Adding torch-mlir end-to-end tests to IREE CI

174 views
Skip to first unread message

Sean Silva

unread,
May 2, 2022, 9:21:35 AM5/2/22
to iree-discuss
I have been maintaining a nightly run of the IREE nightly pip package vs the Torch-MLIR E2E tests in the iree-torch repo (https://github.com/google/iree-torch). In the last 3 weeks it has caught 2 legitimate regressions:


I would like to move these tests coreward to prevent regressions, as it has started to be a maintenance burden to file these bugs, XFAIL the tests, and then un-XFAIL them once the fix lands. Almost all the tests boil down to very small MLIR snippets (the IR in the bugs above is unreduced).

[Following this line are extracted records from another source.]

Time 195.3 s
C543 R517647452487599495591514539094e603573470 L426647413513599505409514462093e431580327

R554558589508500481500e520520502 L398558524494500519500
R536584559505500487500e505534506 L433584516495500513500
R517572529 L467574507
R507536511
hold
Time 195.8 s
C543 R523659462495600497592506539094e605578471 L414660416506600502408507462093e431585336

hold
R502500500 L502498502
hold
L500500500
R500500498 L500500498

I don't think it is advisable to actually depend on pulling down Torch-MLIR itself for the testing (especially as new tests get added to the test suite). I propose the following:

1. We teach iree-torch how to spit out a snapshot of standalone iree-compile/iree-run-mlir invocations from the test suite. (this removes the dependence on Torch-MLIR)
2.  We add an IREE CI job (presubmit ideally) that bulk runs those commandline invocations (should be pretty quick).
3. We add to the build cop rotation the weekly task to regenerate the test snapshot and update the XFAILs / file any bugs identified by new tests.

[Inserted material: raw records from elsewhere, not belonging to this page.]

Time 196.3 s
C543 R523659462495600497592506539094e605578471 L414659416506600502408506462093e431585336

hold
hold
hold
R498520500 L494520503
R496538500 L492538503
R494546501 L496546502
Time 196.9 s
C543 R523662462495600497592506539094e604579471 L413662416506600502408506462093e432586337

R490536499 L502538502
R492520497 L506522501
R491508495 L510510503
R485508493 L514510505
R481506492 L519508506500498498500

What do folks think? I'm happy to do this once we agree on the end state we want.

-- Sean Silva

Scott Todd

unread,
May 2, 2022, 1:36:27 PM5/2/22
to Sean Silva, iree-discuss
I'm all for adding more test coverage :D

Agreed about the dependency layering. We should be steering towards the core repo not depending on high level ML frameworks. Until we have a stable ml_program dialect and maybe some notion of dialect versioning, this will be bumpy though.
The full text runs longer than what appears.